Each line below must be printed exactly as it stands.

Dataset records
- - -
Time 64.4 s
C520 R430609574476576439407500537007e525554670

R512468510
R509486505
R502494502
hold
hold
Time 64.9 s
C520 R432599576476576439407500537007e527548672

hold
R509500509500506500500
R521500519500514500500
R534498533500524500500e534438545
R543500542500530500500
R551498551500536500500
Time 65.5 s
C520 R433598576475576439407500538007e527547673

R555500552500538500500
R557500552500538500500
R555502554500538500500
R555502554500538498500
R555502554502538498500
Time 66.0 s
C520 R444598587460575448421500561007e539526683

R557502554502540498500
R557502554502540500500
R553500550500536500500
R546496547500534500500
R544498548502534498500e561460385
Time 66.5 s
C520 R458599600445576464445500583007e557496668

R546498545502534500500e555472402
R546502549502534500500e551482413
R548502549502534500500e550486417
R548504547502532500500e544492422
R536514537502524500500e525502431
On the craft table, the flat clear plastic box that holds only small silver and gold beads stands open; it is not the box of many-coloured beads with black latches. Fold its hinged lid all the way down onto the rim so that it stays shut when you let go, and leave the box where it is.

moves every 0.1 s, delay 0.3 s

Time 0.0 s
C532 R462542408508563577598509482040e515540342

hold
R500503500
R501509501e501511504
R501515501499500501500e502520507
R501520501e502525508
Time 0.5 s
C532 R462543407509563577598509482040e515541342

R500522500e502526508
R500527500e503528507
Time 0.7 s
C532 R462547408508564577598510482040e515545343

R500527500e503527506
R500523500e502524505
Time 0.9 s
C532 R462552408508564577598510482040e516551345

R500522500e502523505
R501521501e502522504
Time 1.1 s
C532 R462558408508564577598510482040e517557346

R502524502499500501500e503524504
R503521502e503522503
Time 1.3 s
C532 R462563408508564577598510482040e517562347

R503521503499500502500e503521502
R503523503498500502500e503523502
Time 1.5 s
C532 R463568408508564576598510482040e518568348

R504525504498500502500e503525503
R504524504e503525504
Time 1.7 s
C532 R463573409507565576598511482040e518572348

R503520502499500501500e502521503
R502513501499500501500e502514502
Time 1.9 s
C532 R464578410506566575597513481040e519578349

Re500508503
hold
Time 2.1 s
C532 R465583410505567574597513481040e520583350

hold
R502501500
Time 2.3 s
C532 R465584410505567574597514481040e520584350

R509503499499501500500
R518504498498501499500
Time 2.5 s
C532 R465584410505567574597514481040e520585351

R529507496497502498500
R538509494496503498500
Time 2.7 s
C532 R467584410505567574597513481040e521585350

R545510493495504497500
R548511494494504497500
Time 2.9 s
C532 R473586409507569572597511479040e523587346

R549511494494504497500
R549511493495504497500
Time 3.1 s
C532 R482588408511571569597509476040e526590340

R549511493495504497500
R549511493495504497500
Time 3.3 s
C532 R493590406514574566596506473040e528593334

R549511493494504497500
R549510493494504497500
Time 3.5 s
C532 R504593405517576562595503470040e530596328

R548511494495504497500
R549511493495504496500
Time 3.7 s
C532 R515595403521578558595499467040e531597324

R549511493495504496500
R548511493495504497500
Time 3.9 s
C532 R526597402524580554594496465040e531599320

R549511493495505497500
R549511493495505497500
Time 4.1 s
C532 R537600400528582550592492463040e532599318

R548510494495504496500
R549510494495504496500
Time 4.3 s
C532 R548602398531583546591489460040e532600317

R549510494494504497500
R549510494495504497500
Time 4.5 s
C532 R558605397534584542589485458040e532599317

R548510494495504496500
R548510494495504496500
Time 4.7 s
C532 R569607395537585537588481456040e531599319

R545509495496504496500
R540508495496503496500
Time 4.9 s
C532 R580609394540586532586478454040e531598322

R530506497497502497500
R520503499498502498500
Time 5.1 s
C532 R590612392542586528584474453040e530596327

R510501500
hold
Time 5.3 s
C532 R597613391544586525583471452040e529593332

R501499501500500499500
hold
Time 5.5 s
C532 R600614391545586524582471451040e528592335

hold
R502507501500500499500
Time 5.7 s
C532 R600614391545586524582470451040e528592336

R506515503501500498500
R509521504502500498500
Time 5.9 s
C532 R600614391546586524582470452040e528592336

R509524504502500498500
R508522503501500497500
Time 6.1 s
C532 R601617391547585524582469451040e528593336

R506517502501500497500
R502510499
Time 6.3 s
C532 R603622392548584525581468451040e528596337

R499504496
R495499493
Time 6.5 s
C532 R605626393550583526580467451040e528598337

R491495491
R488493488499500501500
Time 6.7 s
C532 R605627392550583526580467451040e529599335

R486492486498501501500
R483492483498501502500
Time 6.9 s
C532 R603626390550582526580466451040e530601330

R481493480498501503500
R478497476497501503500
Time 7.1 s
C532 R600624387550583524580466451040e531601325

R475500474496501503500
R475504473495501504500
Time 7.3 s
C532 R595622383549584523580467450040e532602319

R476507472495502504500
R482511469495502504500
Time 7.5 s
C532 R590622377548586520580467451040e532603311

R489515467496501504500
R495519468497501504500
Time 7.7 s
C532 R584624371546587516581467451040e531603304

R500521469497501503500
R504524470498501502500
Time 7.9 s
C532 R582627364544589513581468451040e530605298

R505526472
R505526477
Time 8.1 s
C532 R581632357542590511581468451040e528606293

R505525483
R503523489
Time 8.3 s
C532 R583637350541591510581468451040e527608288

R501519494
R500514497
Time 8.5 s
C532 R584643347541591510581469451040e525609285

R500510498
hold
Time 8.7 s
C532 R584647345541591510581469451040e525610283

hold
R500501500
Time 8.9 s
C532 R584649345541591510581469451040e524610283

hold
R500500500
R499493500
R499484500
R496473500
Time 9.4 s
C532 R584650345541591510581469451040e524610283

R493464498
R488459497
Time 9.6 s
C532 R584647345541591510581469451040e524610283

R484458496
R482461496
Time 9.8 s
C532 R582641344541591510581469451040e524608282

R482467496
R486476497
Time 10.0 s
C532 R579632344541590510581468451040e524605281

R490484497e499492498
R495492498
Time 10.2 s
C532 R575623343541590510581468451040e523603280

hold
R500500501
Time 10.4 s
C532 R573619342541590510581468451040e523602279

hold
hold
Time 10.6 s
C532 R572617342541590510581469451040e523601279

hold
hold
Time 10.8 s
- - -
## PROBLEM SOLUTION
Time 64.4 s
C520 R430609574476576439407500537007e525554670

R512468510
R509486505
R502494502
hold
hold
Time 64.9 s
C520 R432599576476576439407500537007e527548672

hold
R509500509500506500500
R521500519500514500500
R534498533500524500500e534438545
R543500542500530500500
R551498551500536500500
Time 65.5 s
C520 R433598576475576439407500538007e527547673

R555500552500538500500
R557500552500538500500
R555502554500538500500
R555502554500538498500
R555502554502538498500
Time 66.0 s
C520 R444598587460575448421500561007e539526683

R557502554502540498500
R557502554502540500500
R553500550500536500500
R546496547500534500500
R544498548502534498500e561460385
Time 66.5 s
C520 R458599600445576464445500583007e557496668

R546498545502534500500e555472402
R546502549502534500500e551482413
R548502549502534500500e550486417
R548504547502532500500e544492422
R536514537502524500500e525502431
On the craft table, the flat clear plastic box that holds only small silver and gold beads stands open; it is not the box of many-coloured beads with black latches. Fold its hinged lid all the way down onto the rim so that it stays shut when you let go, and leave the box where it is.

moves every 0.1 s, delay 0.3 s

Time 0.0 s
C532 R462542408508563577598509482040e515540342

hold
R500503500
R501509501e501511504
R501515501499500501500e502520507
R501520501e502525508
Time 0.5 s
C532 R462543407509563577598509482040e515541342

R500522500e502526508
R500527500e503528507
Time 0.7 s
C532 R462547408508564577598510482040e515545343

R500527500e503527506
R500523500e502524505
Time 0.9 s
C532 R462552408508564577598510482040e516551345

R500522500e502523505
R501521501e502522504
Time 1.1 s
C532 R462558408508564577598510482040e517557346

R502524502499500501500e503524504
R503521502e503522503
Time 1.3 s
C532 R462563408508564577598510482040e517562347

R503521503499500502500e503521502
R503523503498500502500e503523502
Time 1.5 s
C532 R463568408508564576598510482040e518568348

R504525504498500502500e503525503
R504524504e503525504
Time 1.7 s
C532 R463573409507565576598511482040e518572348

R503520502499500501500e502521503
R502513501499500501500e502514502
Time 1.9 s
C532 R464578410506566575597513481040e519578349

Re500508503
hold
Time 2.1 s
C532 R465583410505567574597513481040e520583350

hold
R502501500
Time 2.3 s
C532 R465584410505567574597514481040e520584350

R509503499499501500500
R518504498498501499500
Time 2.5 s
C532 R465584410505567574597514481040e520585351

R529507496497502498500
R538509494496503498500
Time 2.7 s
C532 R467584410505567574597513481040e521585350

R545510493495504497500
R548511494494504497500
Time 2.9 s
C532 R473586409507569572597511479040e523587346

R549511494494504497500
R549511493495504497500
Time 3.1 s
C532 R482588408511571569597509476040e526590340

R549511493495504497500
R549511493495504497500
Time 3.3 s
C532 R493590406514574566596506473040e528593334

R549511493494504497500
R549510493494504497500
Time 3.5 s
C532 R504593405517576562595503470040e530596328

R548511494495504497500
R549511493495504496500
Time 3.7 s
C532 R515595403521578558595499467040e531597324

R549511493495504496500
R548511493495504497500
Time 3.9 s
C532 R526597402524580554594496465040e531599320

R549511493495505497500
R549511493495505497500
Time 4.1 s
C532 R537600400528582550592492463040e532599318

R548510494495504496500
R549510494495504496500
Time 4.3 s
C532 R548602398531583546591489460040e532600317

R549510494494504497500
R549510494495504497500
Time 4.5 s
C532 R558605397534584542589485458040e532599317

R548510494495504496500
R548510494495504496500
Time 4.7 s
C532 R569607395537585537588481456040e531599319

R545509495496504496500
R540508495496503496500
Time 4.9 s
C532 R580609394540586532586478454040e531598322

R530506497497502497500
R520503499498502498500
Time 5.1 s
C532 R590612392542586528584474453040e530596327

R510501500
hold
Time 5.3 s
C532 R597613391544586525583471452040e529593332

R501499501500500499500
hold
Time 5.5 s
C532 R600614391545586524582471451040e528592335

hold
R502507501500500499500
Time 5.7 s
C532 R600614391545586524582470451040e528592336

R506515503501500498500
R509521504502500498500
Time 5.9 s
C532 R600614391546586524582470452040e528592336

R509524504502500498500
R508522503501500497500
Time 6.1 s
C532 R601617391547585524582469451040e528593336

R506517502501500497500
R502510499
Time 6.3 s
C532 R603622392548584525581468451040e528596337

R499504496
R495499493
Time 6.5 s
C532 R605626393550583526580467451040e528598337

R491495491
R488493488499500501500
Time 6.7 s
C532 R605627392550583526580467451040e529599335

R486492486498501501500
R483492483498501502500
Time 6.9 s
C532 R603626390550582526580466451040e530601330

R481493480498501503500
R478497476497501503500
Time 7.1 s
C532 R600624387550583524580466451040e531601325

R475500474496501503500
R475504473495501504500
Time 7.3 s
C532 R595622383549584523580467450040e532602319

R476507472495502504500
R482511469495502504500
Time 7.5 s
C532 R590622377548586520580467451040e532603311

R489515467496501504500
R495519468497501504500
Time 7.7 s
C532 R584624371546587516581467451040e531603304

R500521469497501503500
R504524470498501502500
Time 7.9 s
C532 R582627364544589513581468451040e530605298

R505526472
R505526477
Time 8.1 s
C532 R581632357542590511581468451040e528606293

R505525483
R503523489
Time 8.3 s
C532 R583637350541591510581468451040e527608288

R501519494
R500514497
Time 8.5 s
C532 R584643347541591510581469451040e525609285

R500510498
hold
Time 8.7 s
C532 R584647345541591510581469451040e525610283

hold
R500501500
Time 8.9 s
C532 R584649345541591510581469451040e524610283

hold
R500500500
R499493500
R499484500
R496473500
Time 9.4 s
C532 R584650345541591510581469451040e524610283

R493464498
R488459497
Time 9.6 s
C532 R584647345541591510581469451040e524610283

R484458496
R482461496
Time 9.8 s
C532 R582641344541591510581469451040e524608282

R482467496
R486476497
Time 10.0 s
C532 R579632344541590510581468451040e524605281

R490484497e499492498
R495492498
Time 10.2 s
C532 R575623343541590510581468451040e523603280

hold
R500500501
Time 10.4 s
C532 R573619342541590510581468451040e523602279

hold
hold
Time 10.6 s
C532 R572617342541590510581469451040e523601279

hold
hold
Time 10.8 s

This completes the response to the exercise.